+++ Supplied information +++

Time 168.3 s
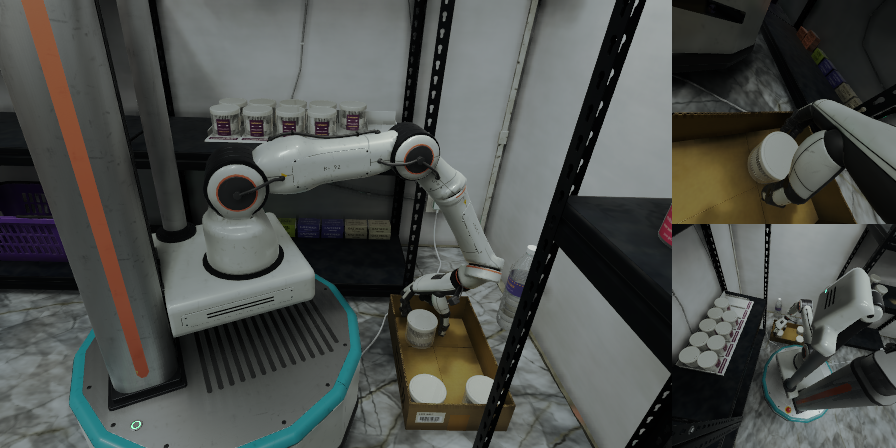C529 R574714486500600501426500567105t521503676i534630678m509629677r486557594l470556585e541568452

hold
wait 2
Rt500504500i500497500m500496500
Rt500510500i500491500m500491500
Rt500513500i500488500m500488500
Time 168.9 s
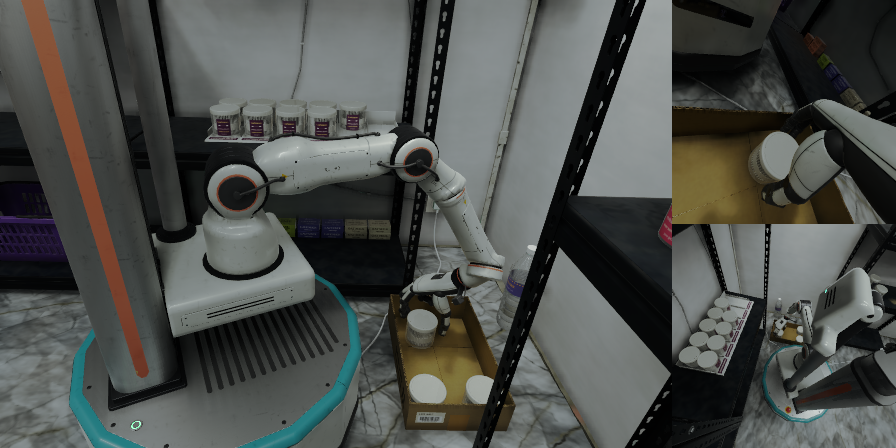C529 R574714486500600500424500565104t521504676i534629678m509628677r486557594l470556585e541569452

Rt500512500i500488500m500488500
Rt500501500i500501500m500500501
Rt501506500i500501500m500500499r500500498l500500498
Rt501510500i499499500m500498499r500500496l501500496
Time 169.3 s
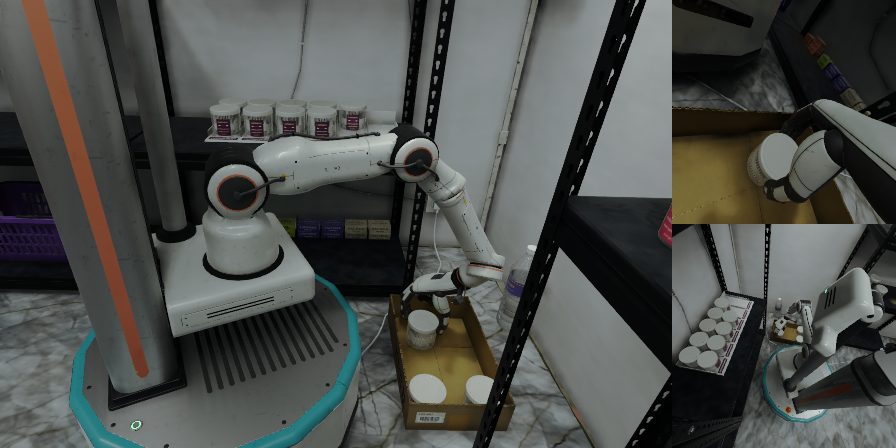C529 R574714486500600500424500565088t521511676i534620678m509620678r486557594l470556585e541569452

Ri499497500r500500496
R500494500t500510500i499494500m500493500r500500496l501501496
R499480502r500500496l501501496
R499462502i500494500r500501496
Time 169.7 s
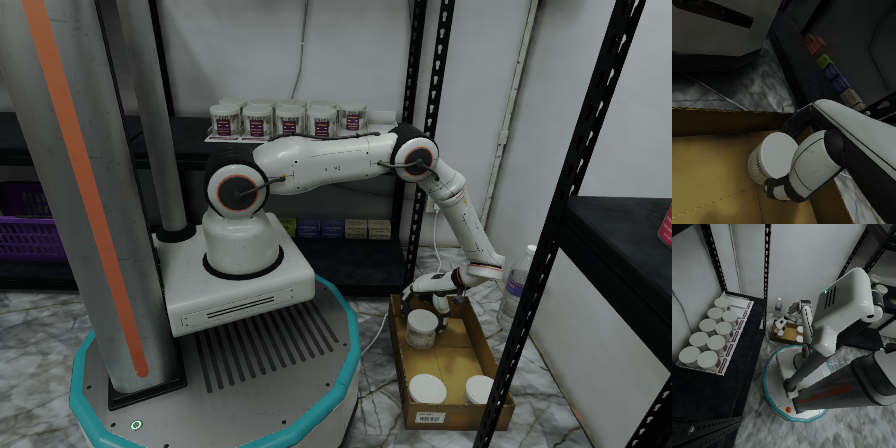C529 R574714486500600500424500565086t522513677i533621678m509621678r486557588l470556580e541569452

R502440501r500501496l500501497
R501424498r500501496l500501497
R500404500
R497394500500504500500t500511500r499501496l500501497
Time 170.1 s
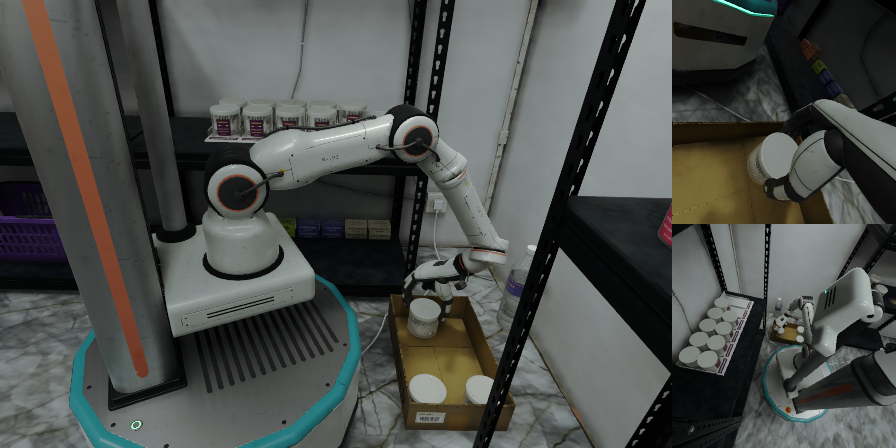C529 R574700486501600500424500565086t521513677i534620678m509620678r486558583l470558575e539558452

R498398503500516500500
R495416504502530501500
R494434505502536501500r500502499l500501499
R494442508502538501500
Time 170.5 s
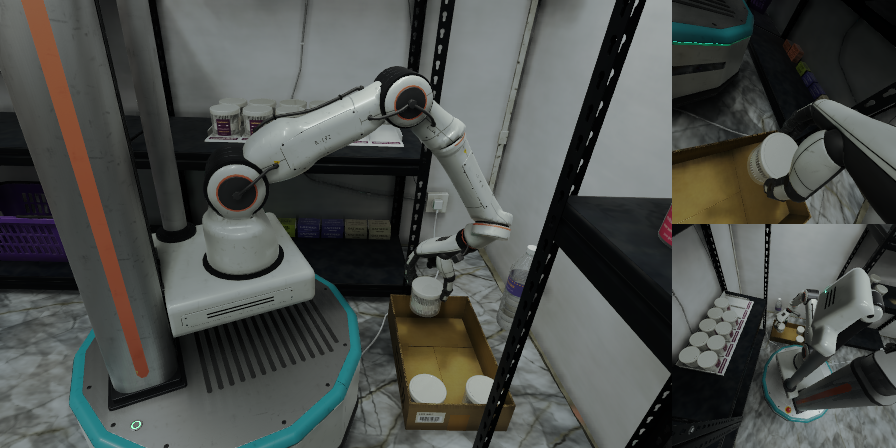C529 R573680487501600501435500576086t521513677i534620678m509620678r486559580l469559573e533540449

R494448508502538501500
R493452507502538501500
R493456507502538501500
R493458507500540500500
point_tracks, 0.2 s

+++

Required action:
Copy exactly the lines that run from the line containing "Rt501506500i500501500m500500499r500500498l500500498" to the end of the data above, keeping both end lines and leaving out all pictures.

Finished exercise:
Rt501506500i500501500m500500499r500500498l500500498
Rt501510500i499499500m500498499r500500496l501500496
Time 169.3 s
C529 R574714486500600500424500565088t521511676i534620678m509620678r486557594l470556585e541569452

Ri499497500r500500496
R500494500t500510500i499494500m500493500r500500496l501501496
R499480502r500500496l501501496
R499462502i500494500r500501496
Time 169.7 s
C529 R574714486500600500424500565086t522513677i533621678m509621678r486557588l470556580e541569452

R502440501r500501496l500501497
R501424498r500501496l500501497
R500404500
R497394500500504500500t500511500r499501496l500501497
Time 170.1 s
C529 R574700486501600500424500565086t521513677i534620678m509620678r486558583l470558575e539558452

R498398503500516500500
R495416504502530501500
R494434505502536501500r500502499l500501499
R494442508502538501500
Time 170.5 s
C529 R573680487501600501435500576086t521513677i534620678m509620678r486559580l469559573e533540449

R494448508502538501500
R493452507502538501500
R493456507502538501500
R493458507500540500500
point_tracks, 0.2 s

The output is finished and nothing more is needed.